Biological data is stored in a variety of specialized databases, each designed to handle specific types of information. These databases are critical for bioinformatics research and enable scientists to access, analyze, and share biological information effectively.
Here's a breakdown of common storage methods:
Sequence Databases
These databases focus on storing nucleotide (DNA, RNA) and amino acid (protein) sequences.
- GenBank: A widely used, publicly accessible database maintained by the National Center for Biotechnology Information (NCBI) in the USA. It stores nucleotide sequences and associated information.
- European Nucleotide Archive (ENA): A comprehensive nucleotide sequence archive, encompassing data from Europe and beyond. It serves as a repository for raw sequencing data, assembled sequences, and functional annotation.
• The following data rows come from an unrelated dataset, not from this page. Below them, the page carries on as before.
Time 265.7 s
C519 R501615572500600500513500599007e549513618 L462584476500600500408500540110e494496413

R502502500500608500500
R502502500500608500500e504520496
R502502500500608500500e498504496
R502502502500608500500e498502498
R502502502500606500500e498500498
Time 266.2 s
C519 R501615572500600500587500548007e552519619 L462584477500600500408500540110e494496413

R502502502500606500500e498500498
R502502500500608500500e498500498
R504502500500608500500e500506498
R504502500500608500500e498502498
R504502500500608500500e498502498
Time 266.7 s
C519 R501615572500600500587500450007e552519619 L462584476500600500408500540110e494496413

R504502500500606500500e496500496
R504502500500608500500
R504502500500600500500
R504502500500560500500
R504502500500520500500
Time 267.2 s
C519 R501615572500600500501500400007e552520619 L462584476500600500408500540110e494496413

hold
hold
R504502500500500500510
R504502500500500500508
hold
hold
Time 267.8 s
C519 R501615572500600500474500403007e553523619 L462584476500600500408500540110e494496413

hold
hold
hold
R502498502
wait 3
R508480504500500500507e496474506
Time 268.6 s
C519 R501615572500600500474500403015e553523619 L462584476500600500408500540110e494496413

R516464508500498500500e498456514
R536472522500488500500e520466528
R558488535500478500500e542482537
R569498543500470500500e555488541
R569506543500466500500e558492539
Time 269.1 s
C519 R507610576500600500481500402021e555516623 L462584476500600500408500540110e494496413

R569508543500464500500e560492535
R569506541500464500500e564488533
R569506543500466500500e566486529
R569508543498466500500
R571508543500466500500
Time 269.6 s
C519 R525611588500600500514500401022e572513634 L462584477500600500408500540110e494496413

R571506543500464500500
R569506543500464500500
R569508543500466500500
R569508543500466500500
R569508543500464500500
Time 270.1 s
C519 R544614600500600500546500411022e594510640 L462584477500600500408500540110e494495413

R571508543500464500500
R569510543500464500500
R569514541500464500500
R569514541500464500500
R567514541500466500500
- Protein Data Bank (PDB): A repository for the 3D structural data of large biological molecules, such as proteins and nucleic acids. This data is typically obtained through X-ray crystallography, NMR spectroscopy, or electron microscopy.
Structure Databases
These are related to sequence databases, but specifically focus on the 3D structures of biomolecules.
- Protein Data Bank (PDB): As mentioned above, the PDB is the primary structure database.
Genome Databases
These databases contain complete or partial genome sequences of organisms.
- Examples include specialized databases for specific organisms (e.g., E. coli genome database) or broader databases encompassing multiple genomes.
Expression Databases
These databases store information about gene expression levels, often obtained from microarray or RNA-Seq experiments.
- GEO (Gene Expression Omnibus): A public repository at NCBI for gene expression data.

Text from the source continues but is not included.